If the pattern of responding deliberately and effectively to change triggers keeps up, momentum is sustained and the landing gear becomes service agility. The root of service agility lies in the existence of generalized momentum across the business.

 

When positive momentum takes the lead in a business, service delivery converts into service agility.

 

A good starting point to propel generalized momentum across a business, is to conduct monthly reviews of its overarching strategic plan. As I mentioned in an earlier article, I’ve encountered so many businesses that only revisit their plans annually. Not a good idea. For the record, three contributors to the failure of strategic plans include poorly stated strategies, infrequent tracking and lack of agility in adjusting the plan to respond to changed business circumstances. Strategic plans should be tracked and course-corrected on a monthly basis, if they are to achieve the mission for which they are designed.

Sustained remediation of any malfunctioning or faulty areas of a business delivers an immediate improvement in the health of a business and drives positive momentum.
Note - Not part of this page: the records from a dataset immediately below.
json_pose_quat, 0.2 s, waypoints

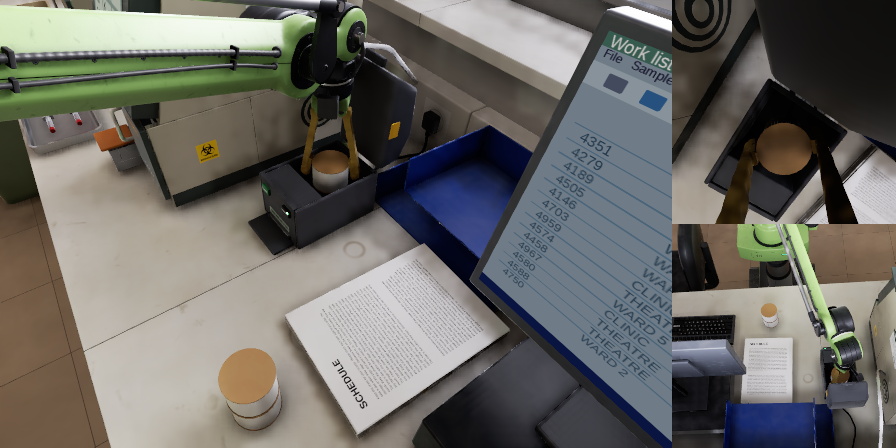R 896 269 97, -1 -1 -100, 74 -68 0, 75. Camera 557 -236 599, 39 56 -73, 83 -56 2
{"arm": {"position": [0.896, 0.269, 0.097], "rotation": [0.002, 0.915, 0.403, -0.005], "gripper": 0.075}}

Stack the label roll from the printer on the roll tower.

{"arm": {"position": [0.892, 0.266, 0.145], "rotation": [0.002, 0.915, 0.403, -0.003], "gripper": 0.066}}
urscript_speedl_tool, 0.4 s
Some business leaders pick and choose internal battles based on their emotions, ignorance, apathy or skill insufficiency, instead of on priorities or urgent matters. Often, the outcome is a worsening of the situation, which in turn, sacrifices momentum.

 

Service agility is the persistent ability of a business to improve and evolve its various ways of keeping customers happy.

 

From where I sit, it’s so much better to fix or remediate problems that obstruct progress, rather than stare at them becoming progressively worse, even as they create a whole downstream assemblage of constraints to business velocity.

Cultural agility exerts one of the greatest influences over business momentum. If a business has the ambition to become culturally agile, my suggestion as a transformation consultant, would be for that business to aim firstly, to engender a growth culture.  When a culture of growth becomes normalized over time, cultural agility is the ultimate payoff.

 

The root of service agility lies in the existence of generalized momentum across the business.

 

A growth culture attracts employee enrichment, aims at eradicating incivility, focuses on internal harmony and the expulsion of non-viable interpersonal practices. In fact, when the alchemy of these moving parts is perfected, the environment becomes so unburdened, that the runway for achieving profitability becomes unobstructed.
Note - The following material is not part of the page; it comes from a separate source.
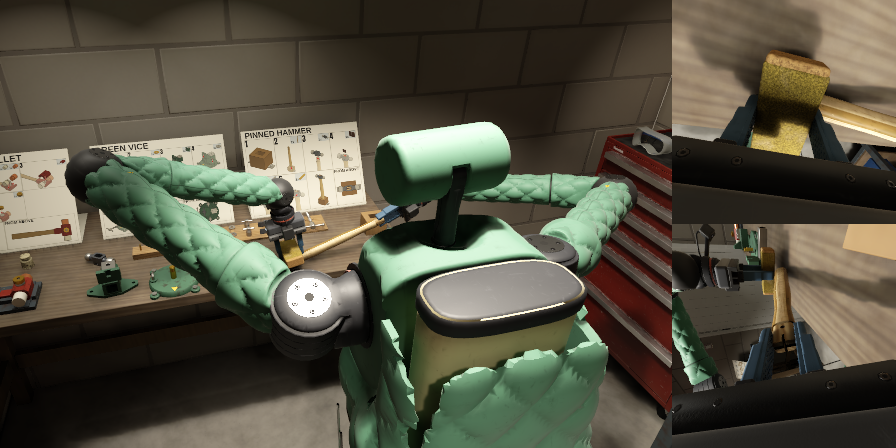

Whilst high-performance cultures are wired to produce profitable returns, a growth culture is more likely to create a stock of all-round good practices that energize goodwill amongst the employee, customer and stakeholder populations.

 

A good starting point to propel generalized momentum across a business, is to conduct monthly reviews of its overarching strategic plan.

 

As I mentioned earlier, there’s a big winner when a business begins to achieve positive momentum. Service agility.

In the service delivery universe, the average business generates intermittent sparks of customer experience happiness over its lifetime. The businesses that distinguish themselves however, are those that are obsessed with increasing the rapidity and brilliance associated with keeping their customers happy. Their sights are set on being agile and building momentum in an evolving marketplace.
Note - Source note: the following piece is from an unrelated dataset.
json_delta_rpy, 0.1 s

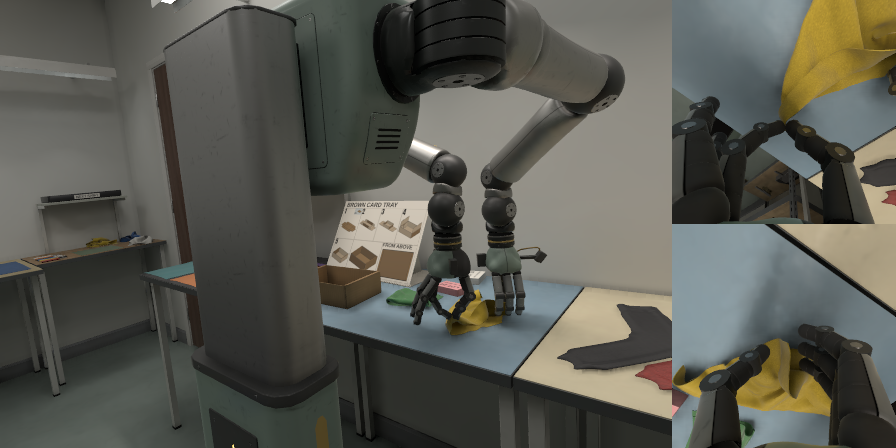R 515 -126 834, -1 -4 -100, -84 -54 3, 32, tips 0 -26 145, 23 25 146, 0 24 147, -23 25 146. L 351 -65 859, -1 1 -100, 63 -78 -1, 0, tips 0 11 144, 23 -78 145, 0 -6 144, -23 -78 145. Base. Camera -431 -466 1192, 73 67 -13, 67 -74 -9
Achieving positive momentum is not a walk in the park for a business. There’s the balancing act of managing the convulsions associated with competing forces within the business, whilst trying to win at the race for capturing and keeping customers’ attention, amidst the noise of competitive offerings.

Positive momentum cannot succeed without the existence of momentum leaders. These are leaders who are up for the challenge of navigating internal and external forces, with a clear mission in mind. Agility in decision-making and execution.

Momentum leaders are agile leaders who are different to their less agile counterparts in one major way.

Their willingness to shape the future, when the future is mercurial, crowded and ambiguous.